I called Melvin at home. He told me what hospital Santangelo was in. He said that he’d call ahead to make sure we got in to see him.
Santangelo Burris was laid out on one of those mechanical beds with a tube up his left nostril and one down his throat. There were three IVs dripping their holy waters into his veins.
“Oh my God no!” the hardest woman I’d ever known hollered in despair.
She ran to the side of his bed while I pushed up a chair for her to sit in, next to him. She settled in, holding his hand and muttering invocations to God, his angels, and probably even Lucifer if he’d listen.
It was a holy moment. Mother and child at the end of their journey. After a while Anger ceased her mumbled pleas. She just sat there, holding Santangelo’s hand and gazing at him. Spread across her face was the naked pain of all the mothers who ever felt for children they could not save.
I backed up against the slender window that looked in on the two. It felt as if my job was to be the witness to the saddest event that could befall a woman.
We stayed like that for hours.
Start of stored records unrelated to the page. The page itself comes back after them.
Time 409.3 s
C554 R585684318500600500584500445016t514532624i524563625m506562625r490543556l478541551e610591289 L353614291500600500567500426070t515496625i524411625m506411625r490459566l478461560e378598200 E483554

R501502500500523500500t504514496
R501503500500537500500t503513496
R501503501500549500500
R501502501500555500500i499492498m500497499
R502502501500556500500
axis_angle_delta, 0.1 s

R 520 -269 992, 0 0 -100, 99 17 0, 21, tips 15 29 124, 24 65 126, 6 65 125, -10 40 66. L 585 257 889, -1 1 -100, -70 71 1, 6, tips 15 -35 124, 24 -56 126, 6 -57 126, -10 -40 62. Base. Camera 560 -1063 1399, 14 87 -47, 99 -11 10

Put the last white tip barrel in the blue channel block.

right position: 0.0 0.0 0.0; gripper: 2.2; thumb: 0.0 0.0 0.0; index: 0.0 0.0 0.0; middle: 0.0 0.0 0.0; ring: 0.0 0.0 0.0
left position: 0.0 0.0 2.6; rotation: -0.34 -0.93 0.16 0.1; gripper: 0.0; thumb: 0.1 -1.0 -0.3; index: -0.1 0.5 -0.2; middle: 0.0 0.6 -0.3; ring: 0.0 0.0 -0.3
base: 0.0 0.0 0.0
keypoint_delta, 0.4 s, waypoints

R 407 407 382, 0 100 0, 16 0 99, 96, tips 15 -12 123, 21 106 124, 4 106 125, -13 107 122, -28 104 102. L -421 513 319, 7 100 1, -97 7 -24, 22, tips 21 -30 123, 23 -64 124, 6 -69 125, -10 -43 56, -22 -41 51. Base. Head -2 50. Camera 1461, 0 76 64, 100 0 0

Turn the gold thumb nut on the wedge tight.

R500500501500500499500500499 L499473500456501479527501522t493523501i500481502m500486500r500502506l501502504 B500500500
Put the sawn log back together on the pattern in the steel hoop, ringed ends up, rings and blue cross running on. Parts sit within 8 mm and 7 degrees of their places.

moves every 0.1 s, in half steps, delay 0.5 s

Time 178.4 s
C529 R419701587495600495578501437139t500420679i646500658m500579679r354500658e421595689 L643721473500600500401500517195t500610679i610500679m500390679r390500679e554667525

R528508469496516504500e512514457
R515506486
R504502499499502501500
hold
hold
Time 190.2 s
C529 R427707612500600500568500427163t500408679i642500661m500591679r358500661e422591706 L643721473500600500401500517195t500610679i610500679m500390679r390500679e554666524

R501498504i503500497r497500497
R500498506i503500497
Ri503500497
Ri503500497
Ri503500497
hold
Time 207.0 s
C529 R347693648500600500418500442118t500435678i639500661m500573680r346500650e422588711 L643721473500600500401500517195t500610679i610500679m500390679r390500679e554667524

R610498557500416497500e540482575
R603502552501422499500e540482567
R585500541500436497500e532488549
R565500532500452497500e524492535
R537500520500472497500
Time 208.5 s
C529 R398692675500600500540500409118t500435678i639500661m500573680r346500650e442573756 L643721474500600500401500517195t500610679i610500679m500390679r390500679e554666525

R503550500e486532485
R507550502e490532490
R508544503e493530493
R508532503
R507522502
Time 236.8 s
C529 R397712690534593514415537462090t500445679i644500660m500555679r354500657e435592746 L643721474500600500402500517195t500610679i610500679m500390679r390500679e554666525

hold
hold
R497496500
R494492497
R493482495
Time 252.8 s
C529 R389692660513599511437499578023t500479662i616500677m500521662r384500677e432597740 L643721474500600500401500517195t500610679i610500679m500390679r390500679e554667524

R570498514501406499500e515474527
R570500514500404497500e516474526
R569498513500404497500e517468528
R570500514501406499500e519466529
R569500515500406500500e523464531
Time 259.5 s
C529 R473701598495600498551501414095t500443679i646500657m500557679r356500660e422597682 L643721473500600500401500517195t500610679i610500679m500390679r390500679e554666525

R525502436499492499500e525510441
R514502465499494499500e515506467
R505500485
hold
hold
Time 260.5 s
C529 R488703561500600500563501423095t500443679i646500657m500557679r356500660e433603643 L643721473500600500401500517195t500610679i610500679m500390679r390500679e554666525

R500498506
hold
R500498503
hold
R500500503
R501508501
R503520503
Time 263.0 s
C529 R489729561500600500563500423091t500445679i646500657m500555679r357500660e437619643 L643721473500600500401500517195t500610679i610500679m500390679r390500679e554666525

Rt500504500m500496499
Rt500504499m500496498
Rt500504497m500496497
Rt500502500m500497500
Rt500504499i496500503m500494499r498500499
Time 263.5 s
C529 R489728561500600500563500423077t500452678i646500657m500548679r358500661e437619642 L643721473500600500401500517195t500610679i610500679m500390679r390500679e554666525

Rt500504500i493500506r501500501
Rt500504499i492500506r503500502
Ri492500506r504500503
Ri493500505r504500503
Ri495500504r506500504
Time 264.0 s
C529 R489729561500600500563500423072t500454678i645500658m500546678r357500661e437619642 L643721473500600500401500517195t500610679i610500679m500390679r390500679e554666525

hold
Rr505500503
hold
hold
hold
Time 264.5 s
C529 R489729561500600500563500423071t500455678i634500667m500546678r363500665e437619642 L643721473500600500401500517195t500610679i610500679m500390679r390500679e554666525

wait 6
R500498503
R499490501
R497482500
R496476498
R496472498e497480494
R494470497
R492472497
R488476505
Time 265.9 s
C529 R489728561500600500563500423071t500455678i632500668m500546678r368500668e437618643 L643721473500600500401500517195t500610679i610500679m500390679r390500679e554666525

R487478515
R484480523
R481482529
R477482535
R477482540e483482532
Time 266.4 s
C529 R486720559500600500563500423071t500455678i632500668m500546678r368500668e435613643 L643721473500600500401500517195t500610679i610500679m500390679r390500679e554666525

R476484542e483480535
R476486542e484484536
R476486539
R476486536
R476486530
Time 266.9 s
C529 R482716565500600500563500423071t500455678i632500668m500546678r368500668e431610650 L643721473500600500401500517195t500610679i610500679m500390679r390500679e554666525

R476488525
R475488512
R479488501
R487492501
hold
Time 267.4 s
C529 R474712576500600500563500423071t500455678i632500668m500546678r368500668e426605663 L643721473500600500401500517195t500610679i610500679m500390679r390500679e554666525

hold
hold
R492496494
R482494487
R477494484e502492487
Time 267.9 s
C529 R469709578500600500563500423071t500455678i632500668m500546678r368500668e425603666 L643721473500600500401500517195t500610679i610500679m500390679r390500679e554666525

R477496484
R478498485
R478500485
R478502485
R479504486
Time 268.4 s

The room was almost absolutely silent, except for the hissing of the respirator that struggled to keep his breathing even. When the sun finally began to make its presence known in the sky outside, a large-bodied, pale-skinned, redheaded nurse made her way to the other side of the bed. She felt around for Saint’s pulse, and, after maybe two minutes, she stopped.
“He’s gone, ma’am,” she said to Anger.
“What?” Anger replied in the most fragile voice I’d ever heard.